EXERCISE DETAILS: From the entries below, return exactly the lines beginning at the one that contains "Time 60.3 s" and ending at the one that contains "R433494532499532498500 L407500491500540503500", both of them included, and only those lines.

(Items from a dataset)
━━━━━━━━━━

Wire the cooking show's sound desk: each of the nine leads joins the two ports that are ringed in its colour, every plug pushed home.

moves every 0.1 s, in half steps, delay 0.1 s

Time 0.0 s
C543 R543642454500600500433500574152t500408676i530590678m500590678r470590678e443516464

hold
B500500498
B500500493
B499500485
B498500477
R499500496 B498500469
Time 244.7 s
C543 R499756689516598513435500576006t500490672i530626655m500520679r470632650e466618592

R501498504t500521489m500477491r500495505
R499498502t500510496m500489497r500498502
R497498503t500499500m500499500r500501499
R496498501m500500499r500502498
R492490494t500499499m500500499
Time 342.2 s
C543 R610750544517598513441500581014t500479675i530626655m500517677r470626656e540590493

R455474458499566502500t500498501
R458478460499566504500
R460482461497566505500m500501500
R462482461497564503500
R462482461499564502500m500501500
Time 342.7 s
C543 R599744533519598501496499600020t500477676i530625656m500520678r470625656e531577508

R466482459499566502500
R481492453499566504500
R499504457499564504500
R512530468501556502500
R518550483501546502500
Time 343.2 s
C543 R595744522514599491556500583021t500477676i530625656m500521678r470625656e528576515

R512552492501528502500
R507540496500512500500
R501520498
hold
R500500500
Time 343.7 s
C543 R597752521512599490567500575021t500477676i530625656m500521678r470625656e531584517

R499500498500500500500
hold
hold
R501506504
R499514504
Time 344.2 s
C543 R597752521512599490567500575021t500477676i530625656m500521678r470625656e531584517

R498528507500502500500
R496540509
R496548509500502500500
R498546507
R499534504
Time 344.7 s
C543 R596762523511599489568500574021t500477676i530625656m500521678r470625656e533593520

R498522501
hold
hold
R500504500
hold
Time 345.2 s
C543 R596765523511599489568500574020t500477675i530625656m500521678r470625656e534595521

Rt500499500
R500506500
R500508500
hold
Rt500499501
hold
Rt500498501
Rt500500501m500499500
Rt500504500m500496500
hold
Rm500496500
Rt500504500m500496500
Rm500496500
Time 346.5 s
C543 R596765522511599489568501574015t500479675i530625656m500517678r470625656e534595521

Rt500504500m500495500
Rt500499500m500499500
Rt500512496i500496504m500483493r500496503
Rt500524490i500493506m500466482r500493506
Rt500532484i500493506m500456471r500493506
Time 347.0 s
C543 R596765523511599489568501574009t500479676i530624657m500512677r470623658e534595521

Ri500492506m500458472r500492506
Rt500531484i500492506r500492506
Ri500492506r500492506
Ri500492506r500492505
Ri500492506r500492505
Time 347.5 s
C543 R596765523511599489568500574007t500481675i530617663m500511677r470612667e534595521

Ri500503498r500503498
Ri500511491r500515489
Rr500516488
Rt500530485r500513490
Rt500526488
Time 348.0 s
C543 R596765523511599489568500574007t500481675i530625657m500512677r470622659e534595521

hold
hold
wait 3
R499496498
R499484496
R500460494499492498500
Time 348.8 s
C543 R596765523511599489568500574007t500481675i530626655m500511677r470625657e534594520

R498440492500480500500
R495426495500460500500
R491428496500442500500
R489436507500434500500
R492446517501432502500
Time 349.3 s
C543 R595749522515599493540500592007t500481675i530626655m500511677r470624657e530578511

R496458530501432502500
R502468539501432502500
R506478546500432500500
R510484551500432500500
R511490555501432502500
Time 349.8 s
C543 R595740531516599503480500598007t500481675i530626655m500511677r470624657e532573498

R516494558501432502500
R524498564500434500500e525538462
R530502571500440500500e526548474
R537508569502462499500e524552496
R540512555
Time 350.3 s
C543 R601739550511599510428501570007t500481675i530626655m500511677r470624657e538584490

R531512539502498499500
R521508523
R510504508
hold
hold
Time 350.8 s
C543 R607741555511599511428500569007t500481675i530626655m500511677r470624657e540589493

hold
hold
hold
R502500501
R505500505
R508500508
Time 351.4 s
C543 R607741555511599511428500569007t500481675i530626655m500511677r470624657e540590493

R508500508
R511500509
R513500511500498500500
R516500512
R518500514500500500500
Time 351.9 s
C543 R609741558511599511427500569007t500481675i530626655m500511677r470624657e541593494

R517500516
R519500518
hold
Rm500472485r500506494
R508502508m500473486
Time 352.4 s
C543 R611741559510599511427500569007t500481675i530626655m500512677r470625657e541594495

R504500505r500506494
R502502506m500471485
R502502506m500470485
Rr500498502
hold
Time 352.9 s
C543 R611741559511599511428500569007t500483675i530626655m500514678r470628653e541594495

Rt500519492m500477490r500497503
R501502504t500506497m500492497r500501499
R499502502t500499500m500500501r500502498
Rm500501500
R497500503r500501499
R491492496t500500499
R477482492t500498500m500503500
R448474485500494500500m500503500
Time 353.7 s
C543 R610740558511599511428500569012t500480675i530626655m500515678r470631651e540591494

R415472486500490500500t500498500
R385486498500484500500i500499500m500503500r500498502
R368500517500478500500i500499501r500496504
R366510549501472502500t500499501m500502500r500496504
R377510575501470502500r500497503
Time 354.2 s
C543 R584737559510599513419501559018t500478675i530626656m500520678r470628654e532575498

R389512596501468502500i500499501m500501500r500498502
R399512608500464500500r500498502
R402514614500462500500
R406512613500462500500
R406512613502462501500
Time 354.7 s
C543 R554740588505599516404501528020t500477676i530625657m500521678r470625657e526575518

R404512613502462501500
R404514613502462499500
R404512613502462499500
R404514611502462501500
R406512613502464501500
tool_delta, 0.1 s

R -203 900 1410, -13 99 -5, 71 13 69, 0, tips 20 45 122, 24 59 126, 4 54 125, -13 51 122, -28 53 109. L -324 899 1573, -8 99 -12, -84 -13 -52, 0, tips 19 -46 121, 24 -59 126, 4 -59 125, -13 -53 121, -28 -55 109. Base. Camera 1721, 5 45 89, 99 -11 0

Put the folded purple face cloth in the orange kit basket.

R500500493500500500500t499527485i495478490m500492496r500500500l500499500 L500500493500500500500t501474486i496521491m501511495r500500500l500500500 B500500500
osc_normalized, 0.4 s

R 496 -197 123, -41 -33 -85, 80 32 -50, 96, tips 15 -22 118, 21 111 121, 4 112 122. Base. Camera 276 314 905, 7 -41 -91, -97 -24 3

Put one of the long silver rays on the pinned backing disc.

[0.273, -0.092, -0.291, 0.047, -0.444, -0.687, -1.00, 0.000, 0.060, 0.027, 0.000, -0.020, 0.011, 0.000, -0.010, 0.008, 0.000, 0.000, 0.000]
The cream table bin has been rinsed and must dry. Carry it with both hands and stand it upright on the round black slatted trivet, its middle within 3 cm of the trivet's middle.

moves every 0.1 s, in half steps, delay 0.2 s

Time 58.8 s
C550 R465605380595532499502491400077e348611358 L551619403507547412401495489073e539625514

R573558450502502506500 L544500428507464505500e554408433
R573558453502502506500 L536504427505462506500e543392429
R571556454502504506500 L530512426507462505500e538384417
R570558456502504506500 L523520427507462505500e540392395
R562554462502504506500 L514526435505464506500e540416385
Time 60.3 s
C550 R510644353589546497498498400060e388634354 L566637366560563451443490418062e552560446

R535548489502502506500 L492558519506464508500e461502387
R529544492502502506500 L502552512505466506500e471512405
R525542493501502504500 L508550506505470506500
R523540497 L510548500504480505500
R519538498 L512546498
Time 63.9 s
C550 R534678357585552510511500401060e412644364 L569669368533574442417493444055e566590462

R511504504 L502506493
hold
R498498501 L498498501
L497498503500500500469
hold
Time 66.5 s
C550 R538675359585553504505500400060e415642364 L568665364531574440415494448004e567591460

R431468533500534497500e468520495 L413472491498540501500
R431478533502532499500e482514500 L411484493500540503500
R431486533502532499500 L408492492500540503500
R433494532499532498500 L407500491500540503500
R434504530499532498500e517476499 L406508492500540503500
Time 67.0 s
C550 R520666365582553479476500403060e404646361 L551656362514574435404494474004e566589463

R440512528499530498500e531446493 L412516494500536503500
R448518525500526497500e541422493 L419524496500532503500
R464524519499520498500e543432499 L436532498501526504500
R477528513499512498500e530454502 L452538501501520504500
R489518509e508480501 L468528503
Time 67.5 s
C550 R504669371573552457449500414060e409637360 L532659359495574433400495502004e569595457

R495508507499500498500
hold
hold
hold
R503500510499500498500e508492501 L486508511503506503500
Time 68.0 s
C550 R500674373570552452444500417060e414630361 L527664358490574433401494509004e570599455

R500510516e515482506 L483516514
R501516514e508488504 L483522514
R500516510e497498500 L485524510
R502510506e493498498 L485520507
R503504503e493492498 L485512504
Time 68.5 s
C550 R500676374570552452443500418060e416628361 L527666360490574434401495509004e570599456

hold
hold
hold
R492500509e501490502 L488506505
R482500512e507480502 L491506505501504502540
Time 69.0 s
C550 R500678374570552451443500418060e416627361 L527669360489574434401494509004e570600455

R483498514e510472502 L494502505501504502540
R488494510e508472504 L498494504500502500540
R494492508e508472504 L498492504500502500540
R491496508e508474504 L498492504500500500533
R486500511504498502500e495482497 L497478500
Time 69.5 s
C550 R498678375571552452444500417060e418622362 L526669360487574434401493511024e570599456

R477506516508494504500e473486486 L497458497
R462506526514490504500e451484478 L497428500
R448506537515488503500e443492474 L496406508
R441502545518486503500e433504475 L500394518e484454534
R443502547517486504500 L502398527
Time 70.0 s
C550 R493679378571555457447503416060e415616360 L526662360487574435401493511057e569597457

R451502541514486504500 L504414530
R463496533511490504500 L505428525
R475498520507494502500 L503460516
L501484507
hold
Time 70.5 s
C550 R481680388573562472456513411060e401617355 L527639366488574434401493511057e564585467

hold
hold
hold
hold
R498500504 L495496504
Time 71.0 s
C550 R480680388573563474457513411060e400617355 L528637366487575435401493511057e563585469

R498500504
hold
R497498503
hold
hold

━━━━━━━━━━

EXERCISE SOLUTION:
Time 60.3 s
C550 R510644353589546497498498400060e388634354 L566637366560563451443490418062e552560446

R535548489502502506500 L492558519506464508500e461502387
R529544492502502506500 L502552512505466506500e471512405
R525542493501502504500 L508550506505470506500
R523540497 L510548500504480505500
R519538498 L512546498
Time 63.9 s
C550 R534678357585552510511500401060e412644364 L569669368533574442417493444055e566590462

R511504504 L502506493
hold
R498498501 L498498501
L497498503500500500469
hold
Time 66.5 s
C550 R538675359585553504505500400060e415642364 L568665364531574440415494448004e567591460

R431468533500534497500e468520495 L413472491498540501500
R431478533502532499500e482514500 L411484493500540503500
R431486533502532499500 L408492492500540503500
R433494532499532498500 L407500491500540503500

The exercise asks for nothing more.